Monday planning: 'Fix production bug' → Do First, 'Write Q2 strategy doc' → Schedule, 'Reply to vendor email' → Delegate, 'Reorganize bookmarks' → Eliminate.

FAQ

What is the real difference between urgent and important?
Urgent tasks demand immediate attention: a customer-down ticket, a deadline today. Important tasks contribute to long-term goals: a strategy doc, learning a new skill. The trap is letting urgent-but-unimportant work crowd out important-but-not-urgent work that actually moves you forward.
Should every task fit into one of the four quadrants?
Almost always yes. If a task is neither urgent nor important, it belongs in Eliminate or off the list entirely. If everything looks urgent and important, you have too many competing top priorities and need to step back and rank them again with fresh eyes.
What goes in Delegate when I work alone and have no one to delegate to?
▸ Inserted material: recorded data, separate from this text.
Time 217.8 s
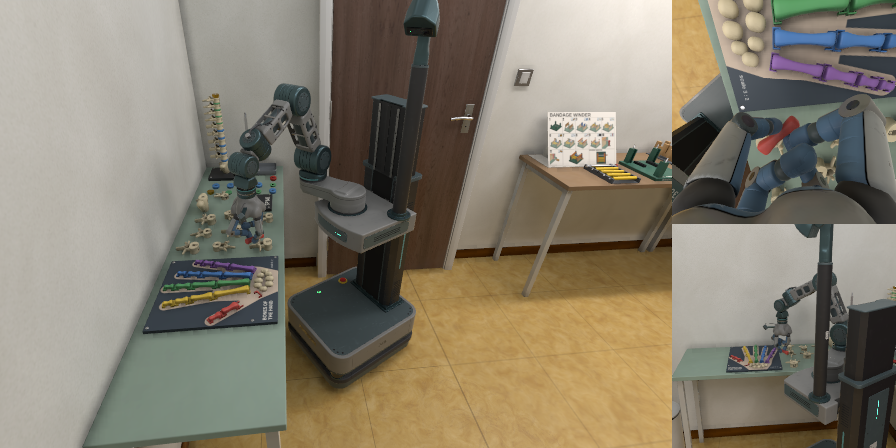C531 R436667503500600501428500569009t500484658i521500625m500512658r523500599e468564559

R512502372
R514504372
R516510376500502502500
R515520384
Use it for batch-or-automate tasks: things that feel urgent but aren't important to you personally. Common examples include email replies (handle in one window per day), expense reports, and admin paperwork. The point is to spend less deep-focus time on them.
How is this different from a regular to-do list?
A to-do list shows what's left; the matrix shows what to do first. The forcing function of placing each task on the urgency-importance grid surfaces the gap between busywork and high-leverage work, which a flat list hides.
Does the PNG export include uncategorised tasks?
No. The export captures only the four-quadrant grid exactly as it appears, including every task currently placed. Tasks still in the inbox waiting to be sorted aren't drawn into the image, so make sure to triage everything before exporting.